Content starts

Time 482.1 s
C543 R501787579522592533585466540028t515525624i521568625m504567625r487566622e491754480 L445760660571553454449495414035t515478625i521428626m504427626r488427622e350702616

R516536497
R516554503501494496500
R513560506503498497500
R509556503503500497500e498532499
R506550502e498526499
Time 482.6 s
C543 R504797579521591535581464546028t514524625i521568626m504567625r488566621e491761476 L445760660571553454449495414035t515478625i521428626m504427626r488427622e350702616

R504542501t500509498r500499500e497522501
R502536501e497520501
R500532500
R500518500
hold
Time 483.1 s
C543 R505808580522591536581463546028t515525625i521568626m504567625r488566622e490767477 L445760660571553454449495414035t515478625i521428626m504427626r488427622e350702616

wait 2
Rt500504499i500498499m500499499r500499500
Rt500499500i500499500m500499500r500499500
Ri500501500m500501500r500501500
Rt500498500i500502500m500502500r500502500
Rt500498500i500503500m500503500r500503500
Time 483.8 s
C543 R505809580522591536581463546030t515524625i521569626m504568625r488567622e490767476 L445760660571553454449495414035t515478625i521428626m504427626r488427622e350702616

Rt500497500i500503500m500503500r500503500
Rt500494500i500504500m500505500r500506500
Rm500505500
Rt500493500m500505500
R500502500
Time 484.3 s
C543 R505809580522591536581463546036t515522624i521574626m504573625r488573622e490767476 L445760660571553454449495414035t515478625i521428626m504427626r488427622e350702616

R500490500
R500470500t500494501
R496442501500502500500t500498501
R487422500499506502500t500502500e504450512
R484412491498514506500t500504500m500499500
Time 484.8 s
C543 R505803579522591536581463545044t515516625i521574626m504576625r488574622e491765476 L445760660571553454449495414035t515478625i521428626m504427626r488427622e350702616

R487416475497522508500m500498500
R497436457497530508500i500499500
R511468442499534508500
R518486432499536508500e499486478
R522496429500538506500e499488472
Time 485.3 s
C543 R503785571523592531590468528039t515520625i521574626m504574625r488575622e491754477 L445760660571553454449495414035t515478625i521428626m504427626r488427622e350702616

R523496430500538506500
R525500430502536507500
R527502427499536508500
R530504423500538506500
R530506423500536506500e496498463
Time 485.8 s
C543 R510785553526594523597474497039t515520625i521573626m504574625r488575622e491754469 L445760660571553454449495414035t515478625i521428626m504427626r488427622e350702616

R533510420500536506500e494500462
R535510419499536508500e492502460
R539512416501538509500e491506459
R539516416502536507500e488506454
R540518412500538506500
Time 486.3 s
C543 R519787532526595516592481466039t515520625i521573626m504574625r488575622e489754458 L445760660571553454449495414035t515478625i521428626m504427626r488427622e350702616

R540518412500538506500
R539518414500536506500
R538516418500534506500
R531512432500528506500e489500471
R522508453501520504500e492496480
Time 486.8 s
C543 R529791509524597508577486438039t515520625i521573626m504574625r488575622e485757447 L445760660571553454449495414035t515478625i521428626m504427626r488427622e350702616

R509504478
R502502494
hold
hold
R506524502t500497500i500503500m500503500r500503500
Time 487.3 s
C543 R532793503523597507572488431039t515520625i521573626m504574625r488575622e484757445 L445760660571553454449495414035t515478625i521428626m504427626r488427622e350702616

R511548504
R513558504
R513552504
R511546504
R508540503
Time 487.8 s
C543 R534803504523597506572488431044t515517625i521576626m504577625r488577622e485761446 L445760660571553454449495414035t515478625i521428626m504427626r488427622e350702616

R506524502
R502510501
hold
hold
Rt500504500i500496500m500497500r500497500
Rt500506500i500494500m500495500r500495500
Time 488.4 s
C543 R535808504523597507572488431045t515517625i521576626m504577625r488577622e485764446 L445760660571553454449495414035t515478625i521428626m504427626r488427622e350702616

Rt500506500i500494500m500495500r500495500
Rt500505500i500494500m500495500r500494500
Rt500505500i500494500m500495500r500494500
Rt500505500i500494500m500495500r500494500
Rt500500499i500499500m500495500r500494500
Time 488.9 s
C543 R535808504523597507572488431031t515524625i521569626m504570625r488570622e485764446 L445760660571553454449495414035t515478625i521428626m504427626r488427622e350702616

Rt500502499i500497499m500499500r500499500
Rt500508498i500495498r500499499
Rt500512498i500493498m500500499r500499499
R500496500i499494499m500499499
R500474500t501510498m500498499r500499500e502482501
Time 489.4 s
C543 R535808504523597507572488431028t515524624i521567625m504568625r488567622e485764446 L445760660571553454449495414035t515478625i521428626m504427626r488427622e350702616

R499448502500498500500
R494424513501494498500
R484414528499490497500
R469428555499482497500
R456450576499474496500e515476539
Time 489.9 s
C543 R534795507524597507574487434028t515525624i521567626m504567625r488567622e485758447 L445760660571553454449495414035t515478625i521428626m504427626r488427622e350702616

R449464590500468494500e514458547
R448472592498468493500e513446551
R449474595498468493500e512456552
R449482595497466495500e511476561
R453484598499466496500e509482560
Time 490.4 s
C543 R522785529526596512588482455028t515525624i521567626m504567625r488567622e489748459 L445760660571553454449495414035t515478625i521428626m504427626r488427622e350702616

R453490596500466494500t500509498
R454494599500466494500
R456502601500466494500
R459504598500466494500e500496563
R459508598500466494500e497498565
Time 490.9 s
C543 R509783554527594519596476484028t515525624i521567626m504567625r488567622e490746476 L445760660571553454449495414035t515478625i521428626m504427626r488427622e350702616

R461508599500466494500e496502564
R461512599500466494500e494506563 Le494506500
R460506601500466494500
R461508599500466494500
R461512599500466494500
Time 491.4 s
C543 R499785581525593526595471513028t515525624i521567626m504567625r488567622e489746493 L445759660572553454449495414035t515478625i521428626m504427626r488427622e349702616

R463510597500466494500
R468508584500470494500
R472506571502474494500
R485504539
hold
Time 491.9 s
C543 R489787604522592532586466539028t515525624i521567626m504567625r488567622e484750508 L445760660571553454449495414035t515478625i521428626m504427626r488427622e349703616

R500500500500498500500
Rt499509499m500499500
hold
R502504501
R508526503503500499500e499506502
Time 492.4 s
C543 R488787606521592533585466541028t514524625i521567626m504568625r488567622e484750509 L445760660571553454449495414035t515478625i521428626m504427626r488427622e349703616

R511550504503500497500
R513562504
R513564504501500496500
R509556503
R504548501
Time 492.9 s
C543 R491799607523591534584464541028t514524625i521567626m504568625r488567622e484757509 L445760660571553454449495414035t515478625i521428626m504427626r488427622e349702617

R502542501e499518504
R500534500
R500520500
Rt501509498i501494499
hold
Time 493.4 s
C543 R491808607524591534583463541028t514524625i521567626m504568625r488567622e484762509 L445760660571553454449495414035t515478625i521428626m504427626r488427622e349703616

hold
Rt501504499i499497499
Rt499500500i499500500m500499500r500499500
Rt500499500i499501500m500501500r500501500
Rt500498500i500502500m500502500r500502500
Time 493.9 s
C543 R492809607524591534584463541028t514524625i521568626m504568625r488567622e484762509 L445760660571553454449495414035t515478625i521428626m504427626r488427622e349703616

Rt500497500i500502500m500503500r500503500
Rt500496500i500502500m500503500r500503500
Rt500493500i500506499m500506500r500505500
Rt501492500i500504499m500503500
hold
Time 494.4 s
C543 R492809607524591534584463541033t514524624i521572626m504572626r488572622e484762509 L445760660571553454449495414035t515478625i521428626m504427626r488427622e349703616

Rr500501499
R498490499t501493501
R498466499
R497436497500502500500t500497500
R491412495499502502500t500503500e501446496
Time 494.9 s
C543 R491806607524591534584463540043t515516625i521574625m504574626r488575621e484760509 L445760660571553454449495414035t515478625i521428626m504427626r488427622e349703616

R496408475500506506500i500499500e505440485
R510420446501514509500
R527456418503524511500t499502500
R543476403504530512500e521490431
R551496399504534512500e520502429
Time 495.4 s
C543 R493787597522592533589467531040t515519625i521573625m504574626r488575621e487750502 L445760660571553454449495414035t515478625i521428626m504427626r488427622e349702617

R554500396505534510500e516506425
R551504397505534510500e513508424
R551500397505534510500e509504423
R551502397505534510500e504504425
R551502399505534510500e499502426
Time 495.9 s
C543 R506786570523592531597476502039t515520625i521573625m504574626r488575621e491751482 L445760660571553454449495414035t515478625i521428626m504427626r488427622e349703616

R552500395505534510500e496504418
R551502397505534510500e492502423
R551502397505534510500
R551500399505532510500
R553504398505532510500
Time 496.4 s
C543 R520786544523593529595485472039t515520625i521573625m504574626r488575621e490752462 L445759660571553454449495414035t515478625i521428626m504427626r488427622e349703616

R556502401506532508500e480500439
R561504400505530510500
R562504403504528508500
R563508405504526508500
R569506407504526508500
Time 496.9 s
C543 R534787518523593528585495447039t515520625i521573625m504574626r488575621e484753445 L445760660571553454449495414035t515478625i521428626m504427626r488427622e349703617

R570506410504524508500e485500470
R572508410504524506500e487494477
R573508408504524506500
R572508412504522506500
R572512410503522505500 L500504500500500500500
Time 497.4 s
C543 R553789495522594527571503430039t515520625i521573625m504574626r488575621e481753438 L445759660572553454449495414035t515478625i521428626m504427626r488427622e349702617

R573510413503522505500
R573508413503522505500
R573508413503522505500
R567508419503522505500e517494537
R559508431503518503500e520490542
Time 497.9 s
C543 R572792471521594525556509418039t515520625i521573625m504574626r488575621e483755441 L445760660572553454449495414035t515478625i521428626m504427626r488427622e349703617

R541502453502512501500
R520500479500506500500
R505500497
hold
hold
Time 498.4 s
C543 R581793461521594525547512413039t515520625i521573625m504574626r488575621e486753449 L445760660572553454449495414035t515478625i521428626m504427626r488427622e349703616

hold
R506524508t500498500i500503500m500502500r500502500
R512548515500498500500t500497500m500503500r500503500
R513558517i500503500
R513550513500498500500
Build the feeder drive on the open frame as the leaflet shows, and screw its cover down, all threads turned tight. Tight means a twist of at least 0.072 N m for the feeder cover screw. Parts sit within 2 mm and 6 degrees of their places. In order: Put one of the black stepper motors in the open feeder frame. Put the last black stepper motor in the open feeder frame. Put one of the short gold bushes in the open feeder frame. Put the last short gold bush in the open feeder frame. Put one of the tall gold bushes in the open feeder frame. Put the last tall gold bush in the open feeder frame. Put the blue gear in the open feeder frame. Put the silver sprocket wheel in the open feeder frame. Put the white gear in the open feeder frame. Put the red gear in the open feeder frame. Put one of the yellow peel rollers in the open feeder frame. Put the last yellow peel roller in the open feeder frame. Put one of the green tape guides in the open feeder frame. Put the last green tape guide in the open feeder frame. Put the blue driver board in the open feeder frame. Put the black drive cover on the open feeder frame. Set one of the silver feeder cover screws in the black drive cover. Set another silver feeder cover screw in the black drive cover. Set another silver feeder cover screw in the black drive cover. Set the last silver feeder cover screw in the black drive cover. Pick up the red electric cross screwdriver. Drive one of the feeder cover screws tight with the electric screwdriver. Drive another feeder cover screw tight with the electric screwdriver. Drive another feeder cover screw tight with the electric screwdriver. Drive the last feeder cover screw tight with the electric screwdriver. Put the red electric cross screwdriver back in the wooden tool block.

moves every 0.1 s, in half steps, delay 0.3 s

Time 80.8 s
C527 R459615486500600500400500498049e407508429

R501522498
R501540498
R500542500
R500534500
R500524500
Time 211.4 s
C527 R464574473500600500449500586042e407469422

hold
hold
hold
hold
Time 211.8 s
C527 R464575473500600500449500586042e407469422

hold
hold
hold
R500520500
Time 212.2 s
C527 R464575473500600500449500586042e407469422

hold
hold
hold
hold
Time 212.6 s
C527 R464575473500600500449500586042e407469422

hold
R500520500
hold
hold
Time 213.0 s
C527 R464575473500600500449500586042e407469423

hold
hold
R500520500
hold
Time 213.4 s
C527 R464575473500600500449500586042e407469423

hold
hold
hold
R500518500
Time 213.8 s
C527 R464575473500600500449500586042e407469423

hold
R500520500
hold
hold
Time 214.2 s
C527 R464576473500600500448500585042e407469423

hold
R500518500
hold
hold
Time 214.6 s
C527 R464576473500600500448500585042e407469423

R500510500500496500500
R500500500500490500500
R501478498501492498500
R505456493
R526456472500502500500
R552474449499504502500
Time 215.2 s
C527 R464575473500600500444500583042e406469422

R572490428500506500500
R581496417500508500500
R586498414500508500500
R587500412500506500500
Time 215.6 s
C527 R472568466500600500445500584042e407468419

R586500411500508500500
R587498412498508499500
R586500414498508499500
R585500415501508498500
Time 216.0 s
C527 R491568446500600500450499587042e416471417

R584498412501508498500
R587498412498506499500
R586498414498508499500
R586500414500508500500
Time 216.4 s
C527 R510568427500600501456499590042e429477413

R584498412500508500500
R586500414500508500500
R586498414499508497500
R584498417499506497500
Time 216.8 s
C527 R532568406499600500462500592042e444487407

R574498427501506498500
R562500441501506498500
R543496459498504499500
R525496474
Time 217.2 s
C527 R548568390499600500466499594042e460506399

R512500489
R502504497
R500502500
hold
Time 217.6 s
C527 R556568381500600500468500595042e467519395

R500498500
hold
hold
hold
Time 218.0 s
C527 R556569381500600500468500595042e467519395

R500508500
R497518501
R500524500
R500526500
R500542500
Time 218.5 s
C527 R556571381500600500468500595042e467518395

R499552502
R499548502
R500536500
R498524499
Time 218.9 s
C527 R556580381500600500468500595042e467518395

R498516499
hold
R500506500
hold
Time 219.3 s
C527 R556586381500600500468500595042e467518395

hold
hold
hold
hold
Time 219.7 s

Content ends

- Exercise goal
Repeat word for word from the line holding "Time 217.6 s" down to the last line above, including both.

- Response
Time 217.6 s
C527 R556568381500600500468500595042e467519395

R500498500
hold
hold
hold
Time 218.0 s
C527 R556569381500600500468500595042e467519395

R500508500
R497518501
R500524500
R500526500
R500542500
Time 218.5 s
C527 R556571381500600500468500595042e467518395

R499552502
R499548502
R500536500
R498524499
Time 218.9 s
C527 R556580381500600500468500595042e467518395

R498516499
hold
R500506500
hold
Time 219.3 s
C527 R556586381500600500468500595042e467518395

hold
hold
hold
hold
Time 219.7 s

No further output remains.